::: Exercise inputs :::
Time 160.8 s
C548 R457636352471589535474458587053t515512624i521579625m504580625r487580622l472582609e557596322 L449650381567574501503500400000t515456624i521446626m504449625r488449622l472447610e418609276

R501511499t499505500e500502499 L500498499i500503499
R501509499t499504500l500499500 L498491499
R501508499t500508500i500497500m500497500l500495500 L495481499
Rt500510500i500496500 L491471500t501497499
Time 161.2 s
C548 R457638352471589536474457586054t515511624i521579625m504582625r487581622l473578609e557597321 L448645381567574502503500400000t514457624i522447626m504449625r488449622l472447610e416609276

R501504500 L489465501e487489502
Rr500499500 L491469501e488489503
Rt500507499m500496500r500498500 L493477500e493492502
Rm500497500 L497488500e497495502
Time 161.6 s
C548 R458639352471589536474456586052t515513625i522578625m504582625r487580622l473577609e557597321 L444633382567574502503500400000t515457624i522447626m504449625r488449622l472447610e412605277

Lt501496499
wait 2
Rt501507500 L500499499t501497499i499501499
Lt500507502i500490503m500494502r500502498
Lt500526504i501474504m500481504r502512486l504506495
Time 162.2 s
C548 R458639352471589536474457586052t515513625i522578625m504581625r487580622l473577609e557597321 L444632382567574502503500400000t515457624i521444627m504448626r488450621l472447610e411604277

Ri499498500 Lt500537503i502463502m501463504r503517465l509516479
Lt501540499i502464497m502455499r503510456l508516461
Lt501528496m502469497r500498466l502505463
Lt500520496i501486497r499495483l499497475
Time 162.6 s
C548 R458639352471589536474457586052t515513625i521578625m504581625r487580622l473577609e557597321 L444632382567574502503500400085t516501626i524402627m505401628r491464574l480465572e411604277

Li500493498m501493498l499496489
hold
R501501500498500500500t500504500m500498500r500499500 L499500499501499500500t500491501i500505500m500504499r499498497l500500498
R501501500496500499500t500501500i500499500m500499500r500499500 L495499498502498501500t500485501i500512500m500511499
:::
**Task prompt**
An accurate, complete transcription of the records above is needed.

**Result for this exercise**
Time 160.8 s
C548 R457636352471589535474458587053t515512624i521579625m504580625r487580622l472582609e557596322 L449650381567574501503500400000t515456624i521446626m504449625r488449622l472447610e418609276

R501511499t499505500e500502499 L500498499i500503499
R501509499t499504500l500499500 L498491499
R501508499t500508500i500497500m500497500l500495500 L495481499
Rt500510500i500496500 L491471500t501497499
Time 161.2 s
C548 R457638352471589536474457586054t515511624i521579625m504582625r487581622l473578609e557597321 L448645381567574502503500400000t514457624i522447626m504449625r488449622l472447610e416609276

R501504500 L489465501e487489502
Rr500499500 L491469501e488489503
Rt500507499m500496500r500498500 L493477500e493492502
Rm500497500 L497488500e497495502
Time 161.6 s
C548 R458639352471589536474456586052t515513625i522578625m504582625r487580622l473577609e557597321 L444633382567574502503500400000t515457624i522447626m504449625r488449622l472447610e412605277

Lt501496499
wait 2
Rt501507500 L500499499t501497499i499501499
Lt500507502i500490503m500494502r500502498
Lt500526504i501474504m500481504r502512486l504506495
Time 162.2 s
C548 R458639352471589536474457586052t515513625i522578625m504581625r487580622l473577609e557597321 L444632382567574502503500400000t515457624i521444627m504448626r488450621l472447610e411604277

Ri499498500 Lt500537503i502463502m501463504r503517465l509516479
Lt501540499i502464497m502455499r503510456l508516461
Lt501528496m502469497r500498466l502505463
Lt500520496i501486497r499495483l499497475
Time 162.6 s
C548 R458639352471589536474457586052t515513625i521578625m504581625r487580622l473577609e557597321 L444632382567574502503500400085t516501626i524402627m505401628r491464574l480465572e411604277

Li500493498m501493498l499496489
hold
R501501500498500500500t500504500m500498500r500499500 L499500499501499500500t500491501i500505500m500504499r499498497l500500498
R501501500496500499500t500501500i500499500m500499500r500499500 L495499498502498501500t500485501i500512500m500511499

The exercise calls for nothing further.